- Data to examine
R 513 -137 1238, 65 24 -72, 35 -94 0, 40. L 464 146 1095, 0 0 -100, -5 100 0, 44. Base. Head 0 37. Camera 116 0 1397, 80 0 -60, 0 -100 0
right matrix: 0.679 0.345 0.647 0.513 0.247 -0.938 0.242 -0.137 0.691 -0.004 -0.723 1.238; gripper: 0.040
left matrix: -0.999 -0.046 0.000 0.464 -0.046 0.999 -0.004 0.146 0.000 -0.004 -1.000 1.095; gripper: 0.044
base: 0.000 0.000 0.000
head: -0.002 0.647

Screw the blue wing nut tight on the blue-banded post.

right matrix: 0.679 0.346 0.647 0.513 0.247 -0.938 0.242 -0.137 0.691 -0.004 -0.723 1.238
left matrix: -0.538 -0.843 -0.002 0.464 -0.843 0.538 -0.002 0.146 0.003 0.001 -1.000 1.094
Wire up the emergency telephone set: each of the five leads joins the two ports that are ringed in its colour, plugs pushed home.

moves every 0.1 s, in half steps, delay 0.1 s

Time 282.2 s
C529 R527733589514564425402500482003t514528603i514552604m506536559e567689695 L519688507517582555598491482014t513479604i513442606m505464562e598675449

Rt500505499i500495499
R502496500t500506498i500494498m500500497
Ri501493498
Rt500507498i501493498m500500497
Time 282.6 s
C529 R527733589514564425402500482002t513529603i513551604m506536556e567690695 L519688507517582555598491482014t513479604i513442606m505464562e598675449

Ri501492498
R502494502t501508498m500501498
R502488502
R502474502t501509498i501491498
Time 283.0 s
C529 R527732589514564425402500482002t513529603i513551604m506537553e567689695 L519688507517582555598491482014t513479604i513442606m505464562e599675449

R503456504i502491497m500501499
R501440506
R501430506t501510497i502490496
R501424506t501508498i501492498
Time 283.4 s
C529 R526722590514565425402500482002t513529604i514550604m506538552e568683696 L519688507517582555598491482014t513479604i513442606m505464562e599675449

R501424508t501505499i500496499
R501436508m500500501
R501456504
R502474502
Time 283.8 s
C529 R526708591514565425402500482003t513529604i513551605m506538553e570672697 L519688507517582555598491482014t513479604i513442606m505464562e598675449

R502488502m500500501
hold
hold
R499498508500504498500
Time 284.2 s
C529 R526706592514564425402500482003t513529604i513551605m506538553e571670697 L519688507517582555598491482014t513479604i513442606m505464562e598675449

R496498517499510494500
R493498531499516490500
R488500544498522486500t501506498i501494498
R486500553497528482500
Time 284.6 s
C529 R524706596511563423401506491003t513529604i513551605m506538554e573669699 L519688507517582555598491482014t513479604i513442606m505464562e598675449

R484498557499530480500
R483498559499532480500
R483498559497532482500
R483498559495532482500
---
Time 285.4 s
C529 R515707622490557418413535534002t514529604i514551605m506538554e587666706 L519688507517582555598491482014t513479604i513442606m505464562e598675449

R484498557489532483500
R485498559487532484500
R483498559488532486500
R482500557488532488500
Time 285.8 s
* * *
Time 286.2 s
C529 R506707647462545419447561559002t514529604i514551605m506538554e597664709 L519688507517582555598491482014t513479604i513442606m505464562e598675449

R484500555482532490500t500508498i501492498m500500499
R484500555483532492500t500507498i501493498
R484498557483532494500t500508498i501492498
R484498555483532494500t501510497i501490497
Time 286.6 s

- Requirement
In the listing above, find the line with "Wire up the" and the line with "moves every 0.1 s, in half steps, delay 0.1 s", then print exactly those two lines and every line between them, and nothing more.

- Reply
Wire up the emergency telephone set: each of the five leads joins the two ports that are ringed in its colour, plugs pushed home.

moves every 0.1 s, in half steps, delay 0.1 s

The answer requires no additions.